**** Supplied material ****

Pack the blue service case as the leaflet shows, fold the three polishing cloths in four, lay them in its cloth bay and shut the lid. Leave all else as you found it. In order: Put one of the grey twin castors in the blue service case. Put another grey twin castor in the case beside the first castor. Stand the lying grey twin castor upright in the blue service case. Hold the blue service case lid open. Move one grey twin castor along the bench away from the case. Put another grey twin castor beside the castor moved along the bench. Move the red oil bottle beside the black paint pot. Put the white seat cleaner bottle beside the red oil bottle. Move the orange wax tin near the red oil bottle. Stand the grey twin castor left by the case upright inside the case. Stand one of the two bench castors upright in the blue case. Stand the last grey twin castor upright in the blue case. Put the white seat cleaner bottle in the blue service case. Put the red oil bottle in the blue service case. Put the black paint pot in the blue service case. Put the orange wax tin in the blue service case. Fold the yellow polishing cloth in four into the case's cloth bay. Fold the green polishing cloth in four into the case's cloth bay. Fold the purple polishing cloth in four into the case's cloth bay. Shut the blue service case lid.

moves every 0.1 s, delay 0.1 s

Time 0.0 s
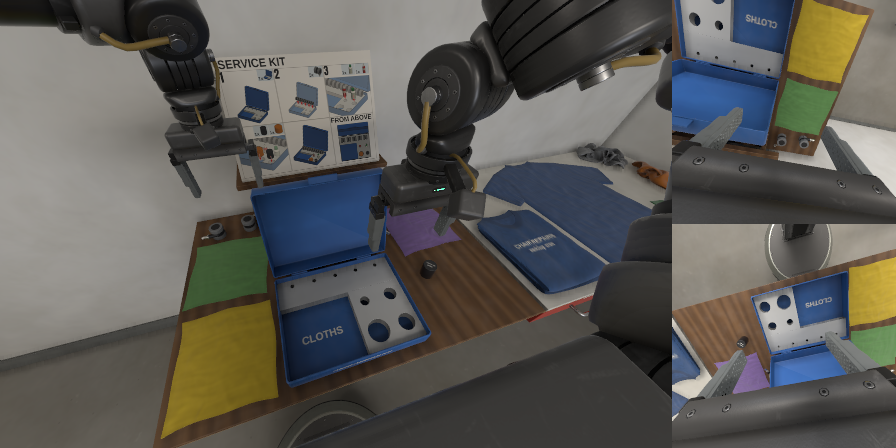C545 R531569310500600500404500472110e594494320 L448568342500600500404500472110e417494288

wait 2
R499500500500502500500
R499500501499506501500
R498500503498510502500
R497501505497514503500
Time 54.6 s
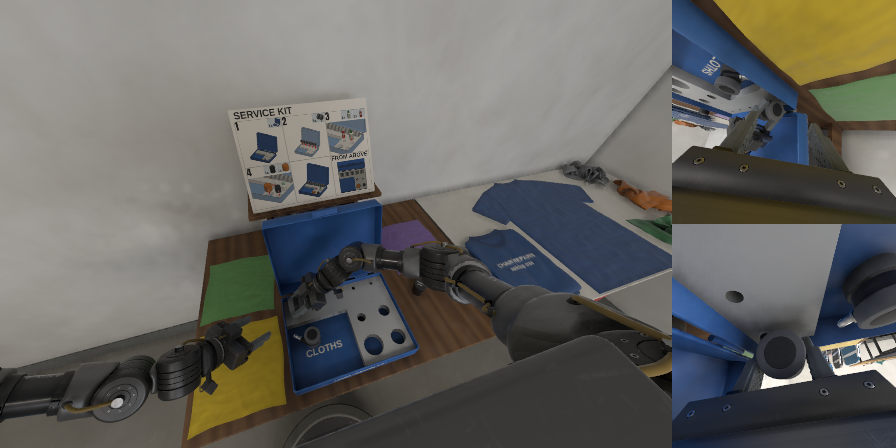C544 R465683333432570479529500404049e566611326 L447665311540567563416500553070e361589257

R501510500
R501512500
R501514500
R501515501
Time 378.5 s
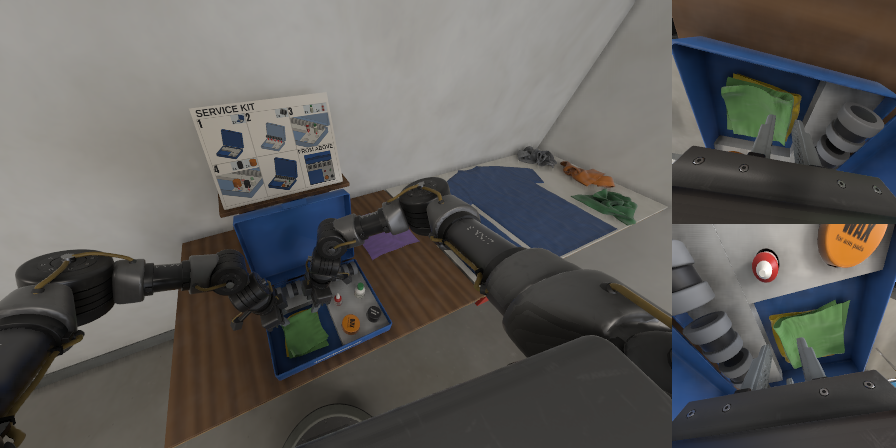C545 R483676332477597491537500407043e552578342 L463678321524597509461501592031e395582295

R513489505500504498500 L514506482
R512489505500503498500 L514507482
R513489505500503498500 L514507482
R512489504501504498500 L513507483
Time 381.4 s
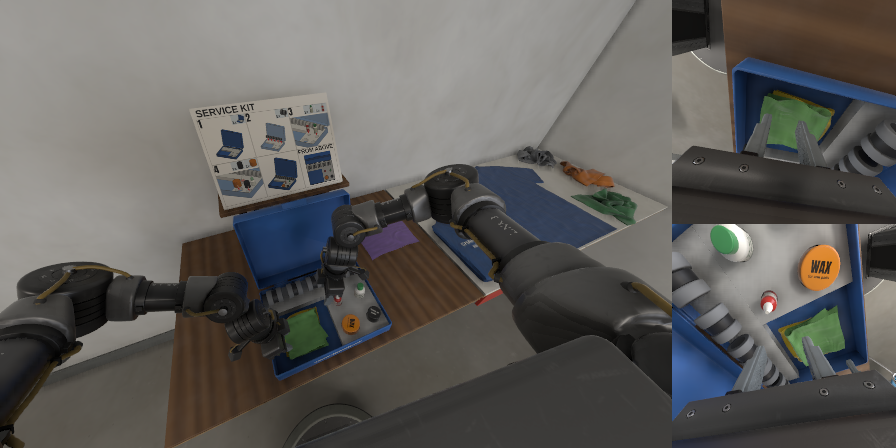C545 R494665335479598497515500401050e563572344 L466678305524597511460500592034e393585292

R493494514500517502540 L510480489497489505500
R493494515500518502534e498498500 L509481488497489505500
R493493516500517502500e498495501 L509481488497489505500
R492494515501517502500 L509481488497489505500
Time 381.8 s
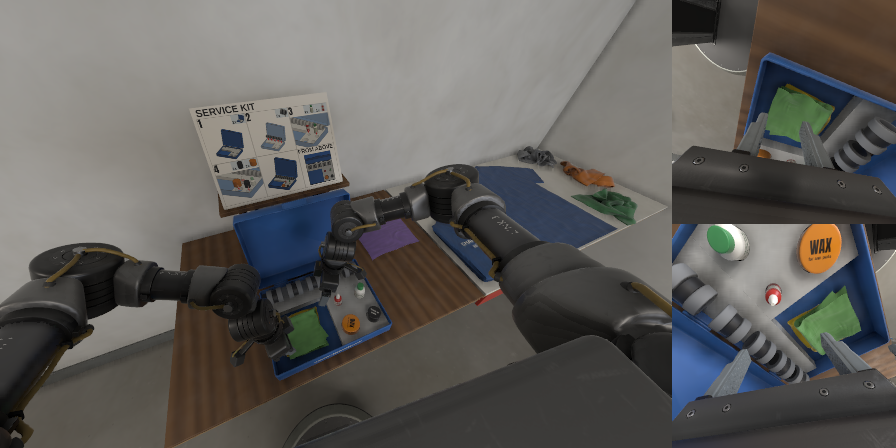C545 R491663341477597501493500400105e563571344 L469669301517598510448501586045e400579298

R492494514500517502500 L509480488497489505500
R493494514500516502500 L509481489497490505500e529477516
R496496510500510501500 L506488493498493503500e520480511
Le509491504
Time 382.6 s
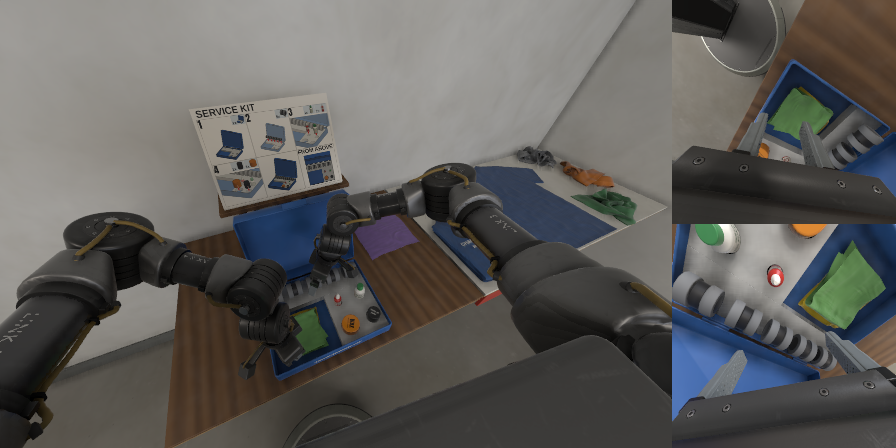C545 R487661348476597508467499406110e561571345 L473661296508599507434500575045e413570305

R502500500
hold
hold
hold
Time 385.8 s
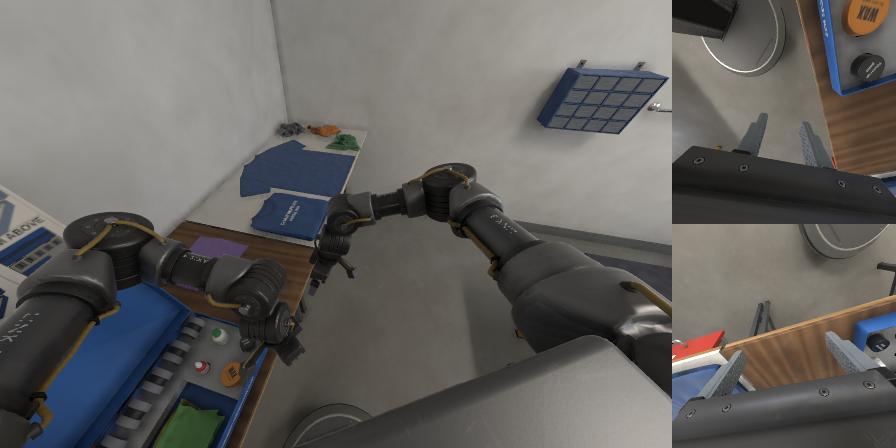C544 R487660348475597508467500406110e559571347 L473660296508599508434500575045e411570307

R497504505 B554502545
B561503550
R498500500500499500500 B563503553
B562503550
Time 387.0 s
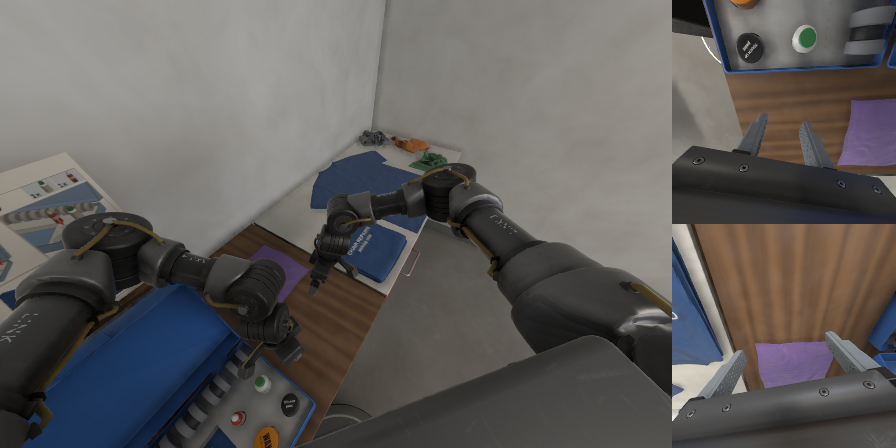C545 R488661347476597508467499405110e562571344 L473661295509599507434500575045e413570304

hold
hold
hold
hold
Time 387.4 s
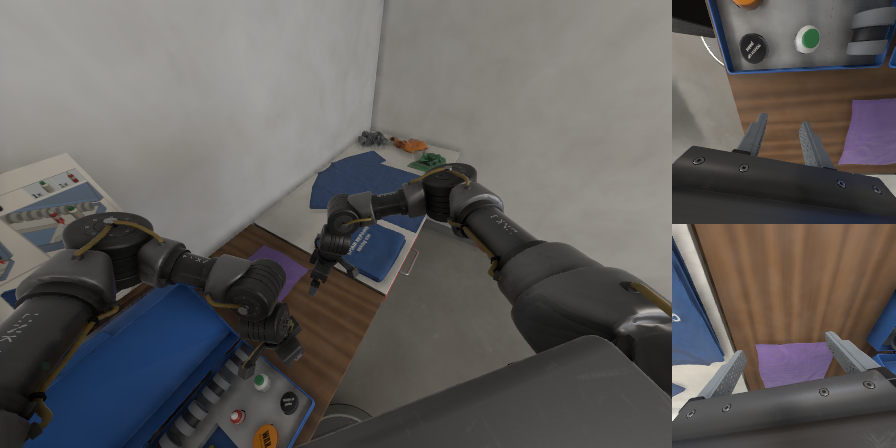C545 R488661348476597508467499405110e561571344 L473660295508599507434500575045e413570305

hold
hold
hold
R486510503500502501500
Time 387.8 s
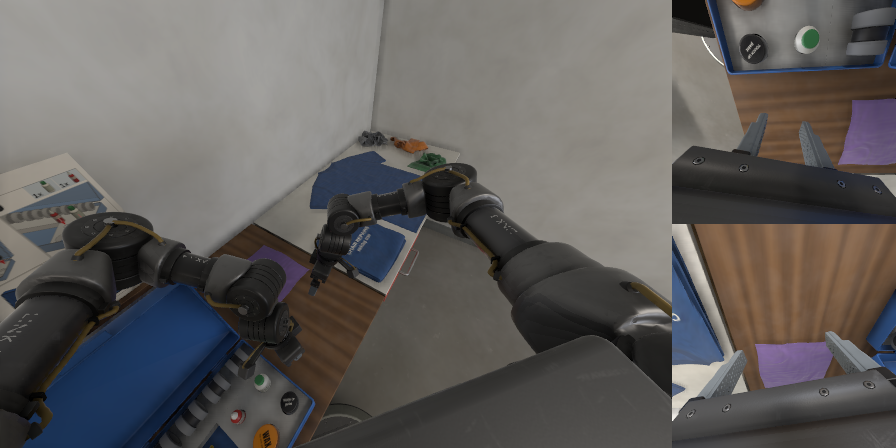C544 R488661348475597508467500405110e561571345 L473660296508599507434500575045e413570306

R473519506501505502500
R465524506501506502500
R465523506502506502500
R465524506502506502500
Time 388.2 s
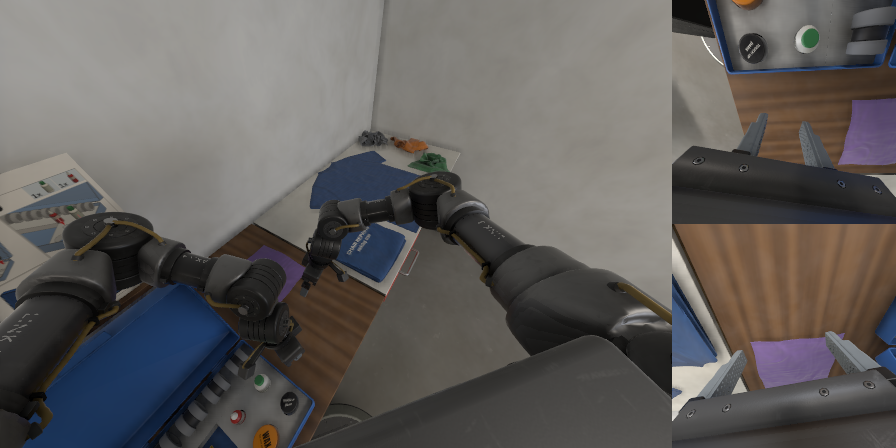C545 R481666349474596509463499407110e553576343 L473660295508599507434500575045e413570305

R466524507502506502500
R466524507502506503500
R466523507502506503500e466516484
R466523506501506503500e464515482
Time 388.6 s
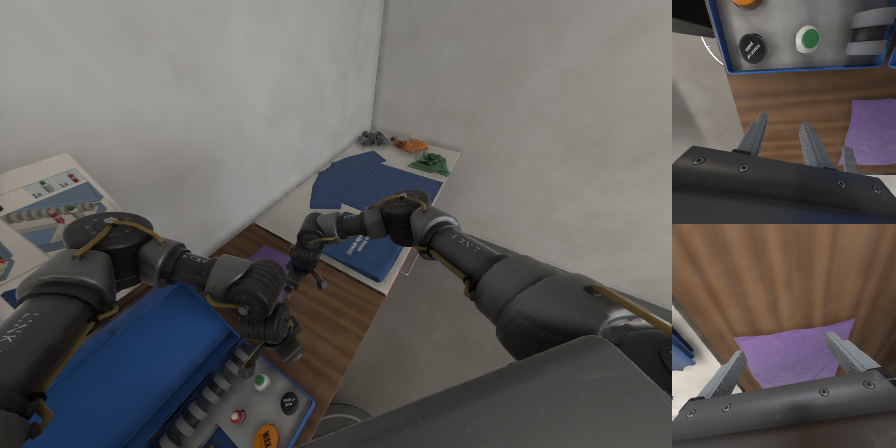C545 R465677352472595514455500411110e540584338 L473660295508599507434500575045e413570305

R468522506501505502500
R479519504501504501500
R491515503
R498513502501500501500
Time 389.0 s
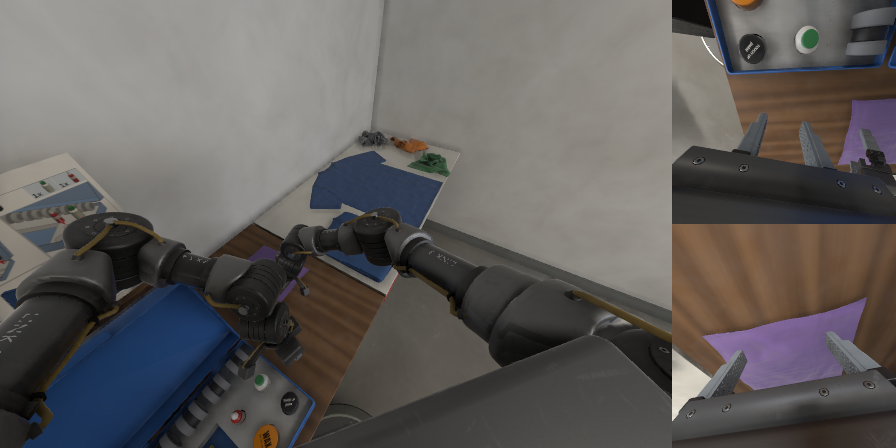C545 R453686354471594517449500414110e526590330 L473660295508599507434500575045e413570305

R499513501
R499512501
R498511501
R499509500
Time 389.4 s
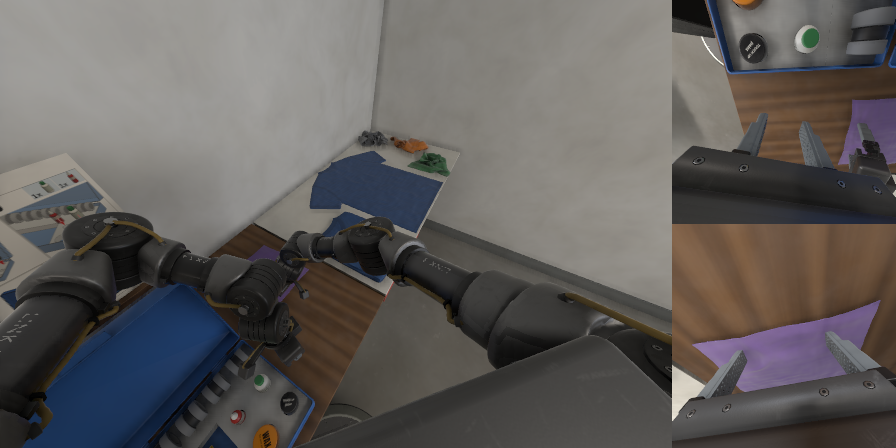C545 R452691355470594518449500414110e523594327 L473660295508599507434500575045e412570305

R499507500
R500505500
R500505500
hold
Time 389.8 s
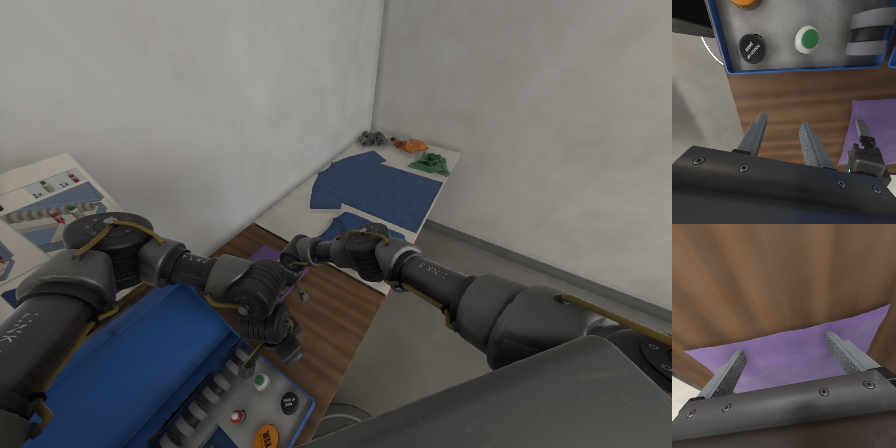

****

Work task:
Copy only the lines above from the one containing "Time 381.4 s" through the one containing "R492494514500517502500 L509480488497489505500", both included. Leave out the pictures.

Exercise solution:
Time 381.4 s
C545 R494665335479598497515500401050e563572344 L466678305524597511460500592034e393585292

R493494514500517502540 L510480489497489505500
R493494515500518502534e498498500 L509481488497489505500
R493493516500517502500e498495501 L509481488497489505500
R492494515501517502500 L509481488497489505500
Time 381.8 s
C545 R491663341477597501493500400105e563571344 L469669301517598510448501586045e400579298

R492494514500517502500 L509480488497489505500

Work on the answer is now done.